Buried in the marriage register

The work of a probate genealogist doesn’t end once all the potential beneficiaries to an estate have been traced. We also have to prove the beneficiaries’ relationship to the deceased. Hearsay and family tradition are not enough. The Treasury Solicitor requires hard evidence – and that means documentary evidence of kinship. In this case history, Oliver Howard discusses one estate that would have reverted to the Crown, had it not been for a flash of insight and a willingness to dig deeper.


One of my most memorable cases was that of a man whose father and uncle had both arrived in the UK in the early 1900s.

It was a tale of rags to riches and back to rags, of sporting acclaim, bigotry and adversity, with more plot reversals than an average novel. But it was the genealogy that I had to focus on, and that in itself led to an unusual situation.

Following careful research, I was eventually satisfied that I had found all the entitled heirs. Then we hit a stumbling block. Whilst most of the major life events (births, deaths and marriages) could easily be proved because they had occurred here in Britain, the deceased’s father and uncle had been born in South Africa and I knew from experience that early records in SA were frequently non-existent.

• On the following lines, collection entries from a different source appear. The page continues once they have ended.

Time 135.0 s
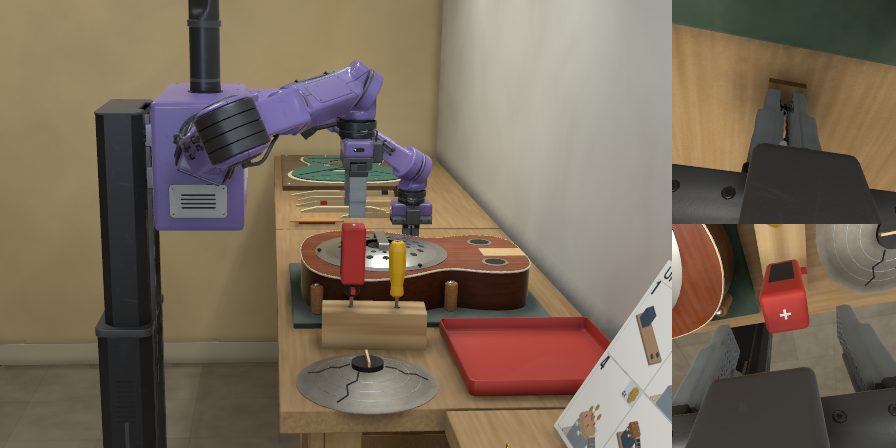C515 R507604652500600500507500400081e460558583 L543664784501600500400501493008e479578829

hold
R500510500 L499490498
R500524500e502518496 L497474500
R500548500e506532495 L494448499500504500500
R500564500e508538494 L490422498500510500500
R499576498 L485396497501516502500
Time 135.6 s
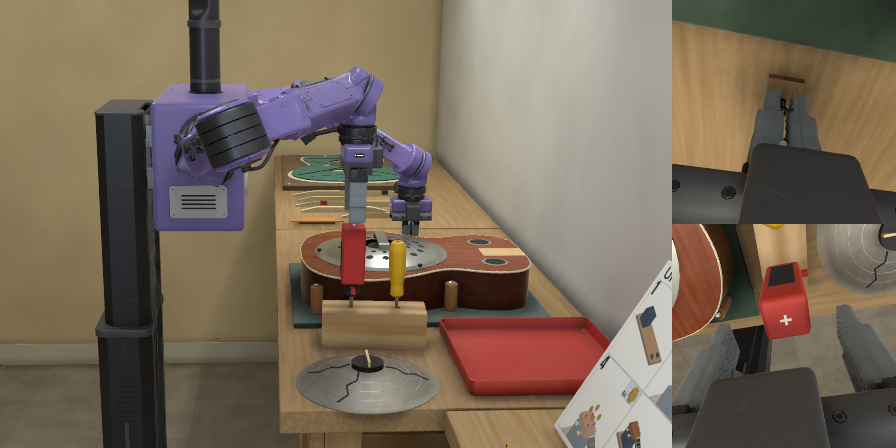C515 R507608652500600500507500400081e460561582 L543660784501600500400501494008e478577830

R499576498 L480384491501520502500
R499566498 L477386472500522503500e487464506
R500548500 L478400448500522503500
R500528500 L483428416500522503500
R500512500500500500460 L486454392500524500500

Despite the fact that these two were quite clearly brothers, the Treasury Solicitor insisted on documentary evidence. As we couldn’t find birth certificates where birth certificates didn’t exist, it seemed inevitable that the case would come to nothing.

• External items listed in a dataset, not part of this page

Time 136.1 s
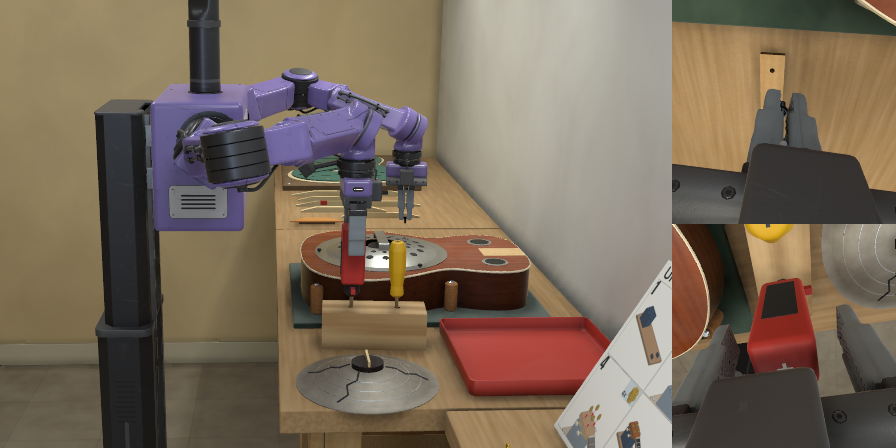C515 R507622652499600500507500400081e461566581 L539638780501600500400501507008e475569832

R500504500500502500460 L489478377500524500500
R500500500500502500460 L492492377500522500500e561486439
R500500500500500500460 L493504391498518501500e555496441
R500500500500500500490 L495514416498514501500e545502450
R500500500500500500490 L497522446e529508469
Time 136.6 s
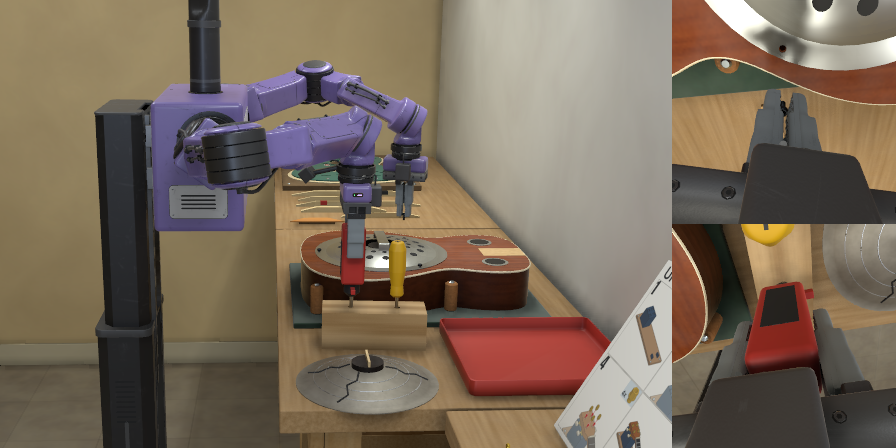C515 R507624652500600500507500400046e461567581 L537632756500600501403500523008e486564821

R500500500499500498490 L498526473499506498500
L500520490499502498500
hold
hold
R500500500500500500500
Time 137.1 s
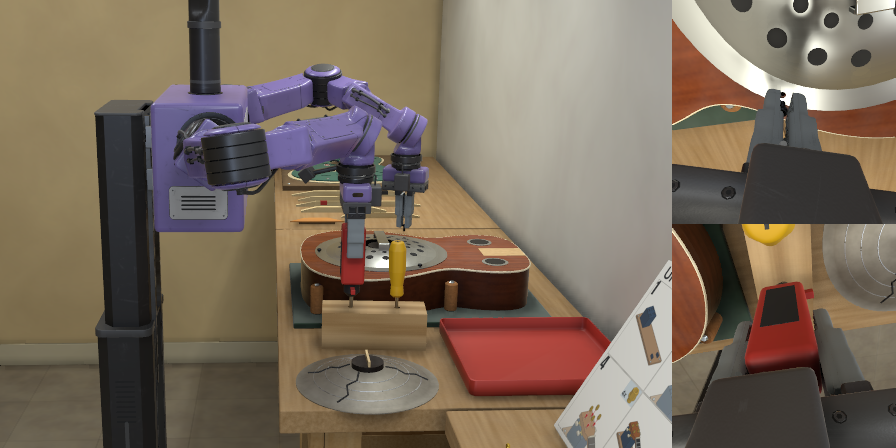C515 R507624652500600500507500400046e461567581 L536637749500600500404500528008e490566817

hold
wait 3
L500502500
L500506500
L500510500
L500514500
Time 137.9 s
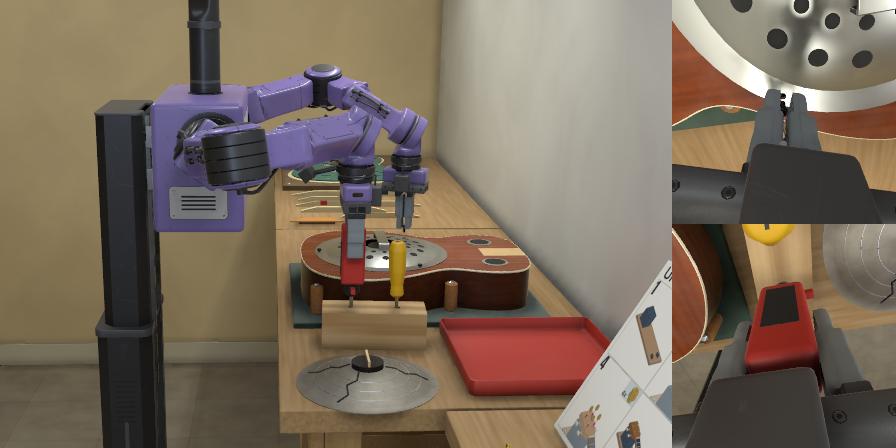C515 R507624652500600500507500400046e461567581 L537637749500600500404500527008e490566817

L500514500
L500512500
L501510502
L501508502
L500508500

Nevertheless I contacted an associate in South Africa who confirmed that there was no civil registration within the timeframe that we were looking at. After mulling the problem over between us, we decided that it would be worth trawling through various church archives looking at baptism records. This was no simple undertaking. Some of the churches’ collections were not even on deposit in the local archives, so visits to the actual churches were needed.

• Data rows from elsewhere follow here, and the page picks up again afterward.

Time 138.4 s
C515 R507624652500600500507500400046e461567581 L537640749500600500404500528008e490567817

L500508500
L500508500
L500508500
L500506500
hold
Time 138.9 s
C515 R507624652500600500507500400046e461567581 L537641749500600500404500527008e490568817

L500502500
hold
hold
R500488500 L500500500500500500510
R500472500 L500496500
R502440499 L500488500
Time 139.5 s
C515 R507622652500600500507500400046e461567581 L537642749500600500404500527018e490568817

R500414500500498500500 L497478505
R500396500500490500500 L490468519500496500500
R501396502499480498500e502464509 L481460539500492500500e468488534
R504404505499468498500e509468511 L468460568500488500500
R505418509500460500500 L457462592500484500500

Our associate eventually reported back that there was nothing to be found in the registers: they were in very poor condition and the pages for the years we were interested in were missing. At this point, she remembered that when church registers disintegrated, with bindings falling apart and pages coming loose, record keepers sometimes slipped surviving pages inside books in better condition. With this in mind, she returned to the search and found both of the necessary baptisms buried in a marriage register.

All in all, I think it took us close to a year to prove the link between the two brothers – if it hadn’t been for our associate’s previous experience the Treasury Solicitor would never have admitted the claim. The final estate value was just over £100,000 and there were several beneficiaries for whom the windfall they received meant a great deal.